The Age Discrimination in Employment Act (ADEA)
The ADEA protects hired employees and job applicants who are 40 years of age or older from being discriminated against because of their age. It prohibits employers with 20 or more employees, as well as employment agencies, labor unions and governments from age discrimination with respect to almost all aspects of employment: interviewing, hiring, assignments, promotion, training, compensation, title, hours, vacation, benefits, retirement plans, and other terms of employment.
Americans with Disabilities Act of 1990 (ADA)

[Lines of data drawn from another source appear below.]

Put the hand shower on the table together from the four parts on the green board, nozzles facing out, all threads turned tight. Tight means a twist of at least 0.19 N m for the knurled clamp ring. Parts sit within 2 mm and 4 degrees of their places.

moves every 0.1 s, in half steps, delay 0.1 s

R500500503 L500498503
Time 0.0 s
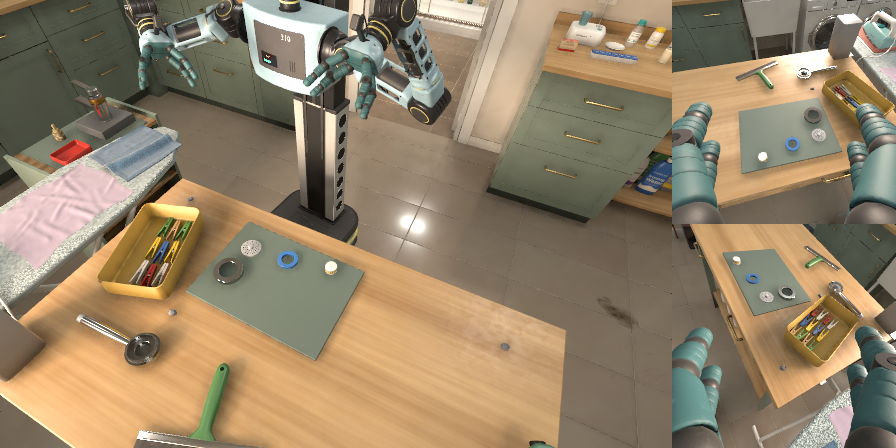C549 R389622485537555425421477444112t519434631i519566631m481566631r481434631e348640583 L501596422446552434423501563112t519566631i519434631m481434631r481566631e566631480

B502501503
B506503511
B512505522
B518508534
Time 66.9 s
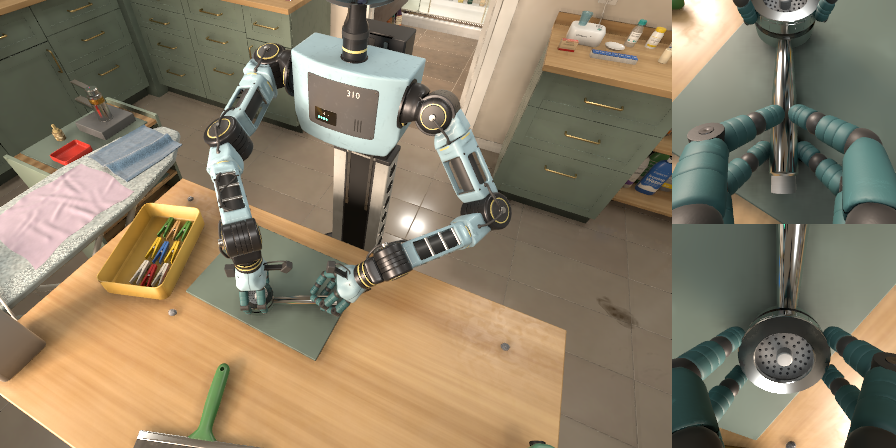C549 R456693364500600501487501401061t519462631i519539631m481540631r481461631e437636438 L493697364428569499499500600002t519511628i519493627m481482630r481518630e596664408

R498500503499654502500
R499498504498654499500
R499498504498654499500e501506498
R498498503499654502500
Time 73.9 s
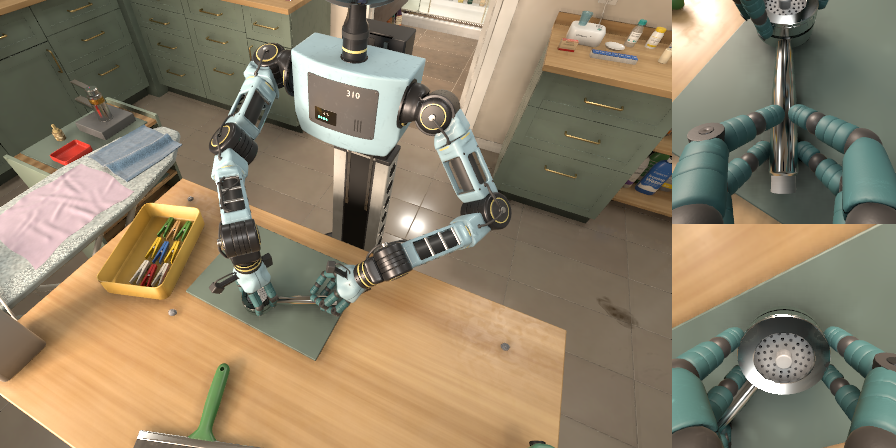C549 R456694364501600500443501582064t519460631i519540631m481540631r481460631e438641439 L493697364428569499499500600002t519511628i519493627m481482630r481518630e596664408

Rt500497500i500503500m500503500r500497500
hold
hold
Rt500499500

Title I of the ADA prohibits discrimination based on physical or mental handicap by private employers and state and local governments with 15 or more employees. This obligation also extends to employment agencies and labor unions. The ADA prohibits discrimination in almost all aspects of employment, including job application procedures, hiring, firing, advancement, compensation, job training, and other terms, conditions, and privileges of employment. Unlike other civil rights laws which protect easily-identifiable classes such as race or gender, in order to be protected by the ADA an employee or applicant must show that he or she is, in fact, disabled, has a history of being disabled, or was regarded by the employer as being disabled.
The Equal Pay Act prohibits employers from paying males and females different wages for performing the same job. It requires that all employees receive “equal pay for equal work”. This Act applies only to pay equities regarding gender. It does not address pay equities with respect to other characteristics, such as race, religion, age or national origin.
Fair Labor Standards Act (FLSA)
The FLSA requires employers who are engaged in interstate or foreign commerce and whose gross annual sales are $500,000 or more to comply with minimum-wage regulations, overtime pay requirements, and child labor restrictions.
Employee Retirement Income Security Act (ERISA)
The ERISA provides protection for individuals in private industries who voluntarily establish a welfare benefit plan or retirement plan, such as a pension or health insurance plan. The ERISA requires plans to provide individuals with information regarding features of the plan and funding methods. It also provides fiduciary responsibilities for those who manage and control plan assets, requires plans to maintain a grievance and appeals procedure for individuals to get benefits from their plans, and it gives individuals the right to sue for benefits and breaches of fiduciary duty. The ERISA does not cover group health plans maintained by governmental or religious entities.
Family Medical Leave Act (FMLA)
The FMLA requires employers with fifty or more employees to provide their employees with the equivalent of twelve weeks of unpaid leave each year for one or more of the following reasons: the birth or adoption of a child, to care for an immediate family member with a serious health condition, or to take medical leave because of a personal serious health condition. The FMLA also requires that, after twelve weeks of unpaid leave, the employer reinstate the employee to the same job previously held or to an equivalent job if the original position is no longer available.